DPD-5000 Long-range Surveillance Airship

• long-range radiolocation reconnaissance, 
• sea patrol for locating and fighting enemy ships and submarines at a long distance using special equipment, 
• sea and ice survey in the interests of ships steering, 
• locating mine fields and de-mining, 
• rescue operations on the open sea after natural and technical cataclysms when helicopters, seaplanes and ships can not be used, 
• search for submerged objects, 
• ecological survey in different parts of the planet, 
• fight against pollution of water areas, 
• search for and transportation of space crafts and their crews, 
• relaying different kinds of information, 
• seacoast patrol, 
• oversize loads delivery by the use of external suspension. 

The DPD-5000 is a semi-rigid airship. The airship construction includes the main means of ground basing and a mooring complex.
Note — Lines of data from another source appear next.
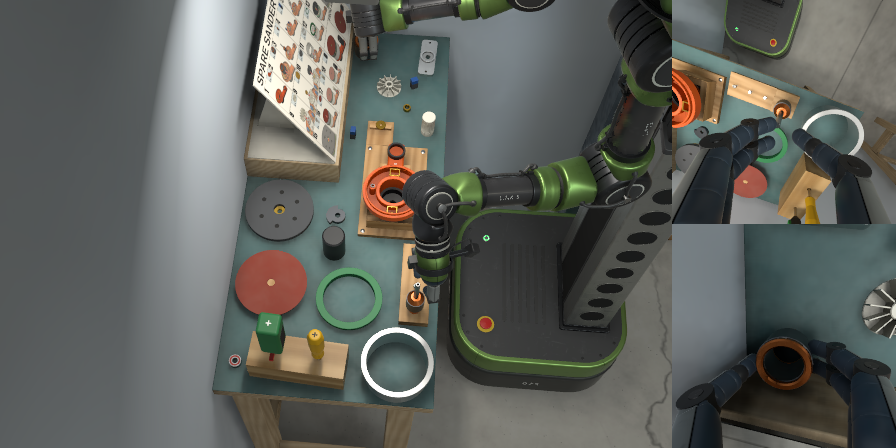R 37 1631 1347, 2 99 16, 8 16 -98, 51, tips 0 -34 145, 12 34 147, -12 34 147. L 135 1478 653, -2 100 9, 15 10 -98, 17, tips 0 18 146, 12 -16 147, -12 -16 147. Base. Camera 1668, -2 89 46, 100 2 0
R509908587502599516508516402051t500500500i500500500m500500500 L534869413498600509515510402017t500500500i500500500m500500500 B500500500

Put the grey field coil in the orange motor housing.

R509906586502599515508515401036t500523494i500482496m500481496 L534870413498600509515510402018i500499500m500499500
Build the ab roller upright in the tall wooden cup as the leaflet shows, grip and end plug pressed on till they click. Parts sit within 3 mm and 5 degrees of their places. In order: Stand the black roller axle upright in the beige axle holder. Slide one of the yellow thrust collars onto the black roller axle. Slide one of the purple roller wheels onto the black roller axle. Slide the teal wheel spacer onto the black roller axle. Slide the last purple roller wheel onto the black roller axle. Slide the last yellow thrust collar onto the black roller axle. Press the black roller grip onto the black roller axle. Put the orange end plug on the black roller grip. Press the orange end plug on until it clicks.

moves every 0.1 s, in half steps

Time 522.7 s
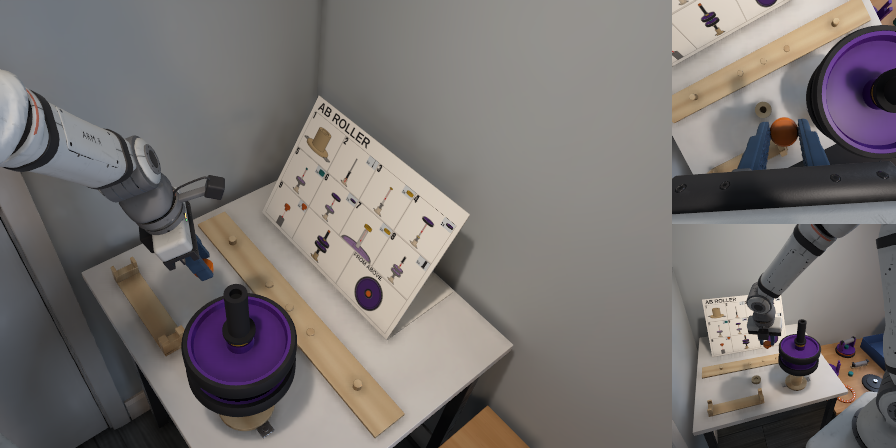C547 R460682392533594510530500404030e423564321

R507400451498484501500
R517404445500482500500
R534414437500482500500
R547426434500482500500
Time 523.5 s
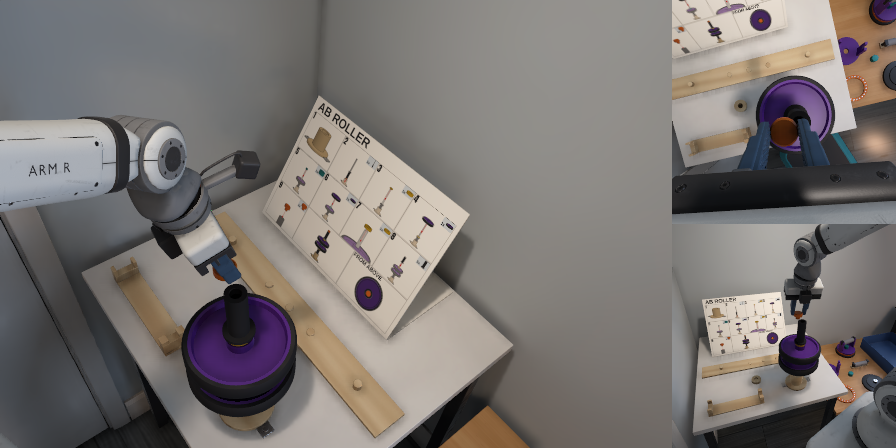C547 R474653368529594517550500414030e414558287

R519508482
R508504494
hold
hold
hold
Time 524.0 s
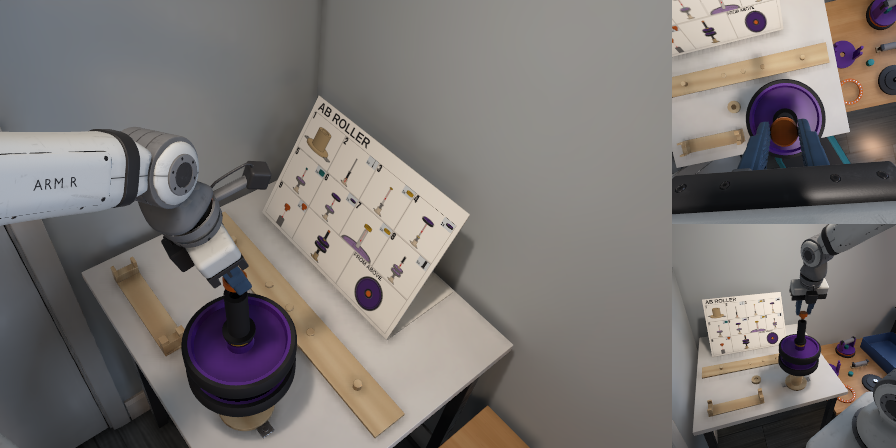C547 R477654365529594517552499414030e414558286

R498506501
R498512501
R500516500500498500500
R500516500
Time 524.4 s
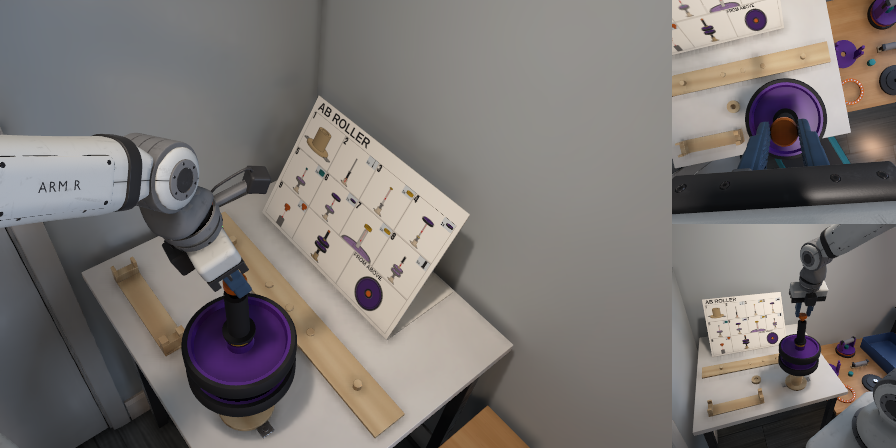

The airship envelope has a three-part shape formed by an internal catenary belts system. It is made out of domestic multi-layer fabric on a synthetic basis with a cover on titanium dioxide basis. Presumably, the envelope resource will constitute 2,000 hours with a possibility of subsequent exploitation of it in accordance with the technical condition. The envelope material is translucent for radio waves.

The envelope is divided into three sections by two diaphragms. There is a set of three ballonets in the fore section and three ballonets in the aft. On the front diaphragm there is a shaft for ascent to the top of the envelope. Besides, it is possible to go to the fore and aft set of the ballonets and into the gas volume.

The design rigidity is ensured by a keel girder made out of aviation alloys. To ensure the airship takeoff run and landing roll, a hinged junction of the keel girder sections is designed. The bow airship reinforcement is provided with a petalled mooring point that allows to execute mooring to any kinds of mooring masts. The airship has a bottom attachment fitting to park on a movable mast.

The airship empennage is "X"-shaped an has an auxiliary vertical fin where a rudder propeller is mounted. Each of the four rudder surfaces provides sure control and allows to moor in case of a damage. If all the rudders stop working due to a damage, the airship can moor by means of a rudder engine and main engines thrust vector changes.

The power plant consists of two propulsion diesel engines and a rudder engine. The mounting design permits to change the main engines thrust vector direction. The ring propeller fairings enable to decrease the level of noise. A system of water condensation out of exhaust fumes is applied in the airship design to refill the onboard ballast. It is also planned to transfer a part of the thermal energy into the envelope. At a large distance, the airship  will look like a sunlit cloud.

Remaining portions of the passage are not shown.